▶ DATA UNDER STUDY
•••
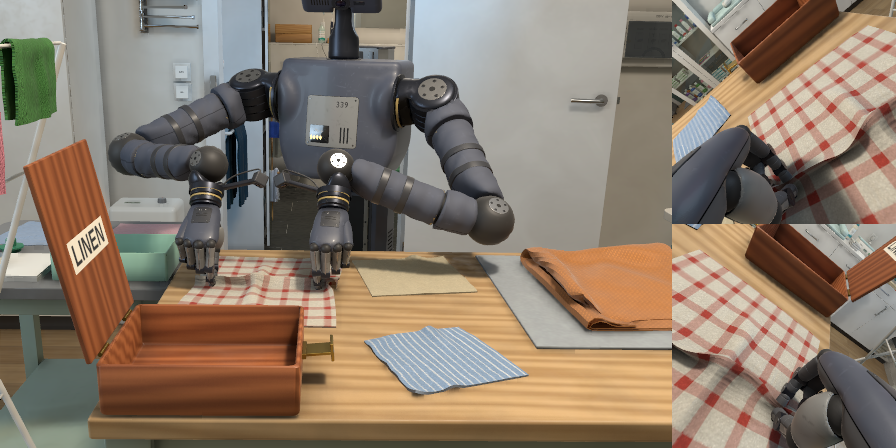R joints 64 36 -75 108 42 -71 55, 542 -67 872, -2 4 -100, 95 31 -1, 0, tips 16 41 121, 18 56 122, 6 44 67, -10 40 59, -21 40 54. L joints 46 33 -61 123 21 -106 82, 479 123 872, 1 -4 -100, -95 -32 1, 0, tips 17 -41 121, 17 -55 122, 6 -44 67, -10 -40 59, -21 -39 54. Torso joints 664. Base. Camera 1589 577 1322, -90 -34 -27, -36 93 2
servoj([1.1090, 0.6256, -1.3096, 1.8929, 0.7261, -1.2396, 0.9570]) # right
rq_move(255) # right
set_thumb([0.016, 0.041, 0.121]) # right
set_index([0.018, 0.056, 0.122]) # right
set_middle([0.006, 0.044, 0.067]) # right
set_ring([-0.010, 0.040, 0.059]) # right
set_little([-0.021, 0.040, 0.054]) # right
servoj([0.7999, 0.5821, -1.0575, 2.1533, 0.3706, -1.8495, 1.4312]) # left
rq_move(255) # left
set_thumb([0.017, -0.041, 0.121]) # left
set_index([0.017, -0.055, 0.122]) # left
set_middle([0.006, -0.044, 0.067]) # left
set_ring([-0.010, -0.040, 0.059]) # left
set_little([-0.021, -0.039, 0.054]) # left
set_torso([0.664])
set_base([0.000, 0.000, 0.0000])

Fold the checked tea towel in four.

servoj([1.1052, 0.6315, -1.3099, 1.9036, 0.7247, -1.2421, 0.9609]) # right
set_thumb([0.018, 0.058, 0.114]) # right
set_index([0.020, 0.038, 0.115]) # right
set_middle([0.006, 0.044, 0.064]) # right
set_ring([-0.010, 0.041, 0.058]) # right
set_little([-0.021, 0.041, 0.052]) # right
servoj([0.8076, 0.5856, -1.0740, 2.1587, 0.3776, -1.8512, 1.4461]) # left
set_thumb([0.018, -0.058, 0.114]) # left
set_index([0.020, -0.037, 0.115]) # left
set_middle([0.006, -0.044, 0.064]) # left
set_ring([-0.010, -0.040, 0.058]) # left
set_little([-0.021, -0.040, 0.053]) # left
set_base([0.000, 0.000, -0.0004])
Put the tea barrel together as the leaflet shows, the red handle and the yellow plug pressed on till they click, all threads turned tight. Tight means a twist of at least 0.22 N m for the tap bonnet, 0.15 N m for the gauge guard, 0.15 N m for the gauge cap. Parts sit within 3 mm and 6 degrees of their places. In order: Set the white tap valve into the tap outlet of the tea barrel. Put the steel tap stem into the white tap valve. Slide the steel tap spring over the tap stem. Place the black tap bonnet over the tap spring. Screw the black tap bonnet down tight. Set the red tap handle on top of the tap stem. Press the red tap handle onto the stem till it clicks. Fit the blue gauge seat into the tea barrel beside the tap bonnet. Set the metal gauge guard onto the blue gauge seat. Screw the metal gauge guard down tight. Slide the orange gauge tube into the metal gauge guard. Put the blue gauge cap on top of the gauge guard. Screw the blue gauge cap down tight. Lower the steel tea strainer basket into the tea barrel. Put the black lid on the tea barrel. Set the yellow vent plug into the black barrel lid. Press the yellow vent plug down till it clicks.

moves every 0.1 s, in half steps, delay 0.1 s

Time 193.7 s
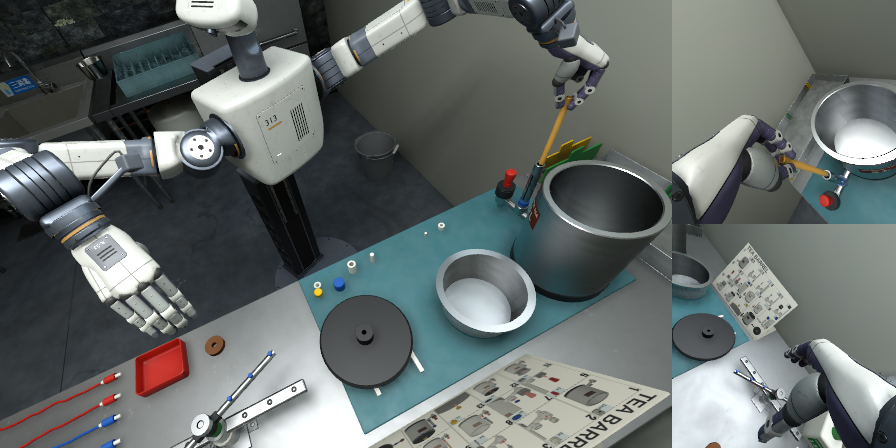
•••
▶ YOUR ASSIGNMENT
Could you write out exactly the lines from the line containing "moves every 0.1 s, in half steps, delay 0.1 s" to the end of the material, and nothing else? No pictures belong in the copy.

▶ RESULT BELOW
moves every 0.1 s, in half steps, delay 0.1 s

Time 193.7 s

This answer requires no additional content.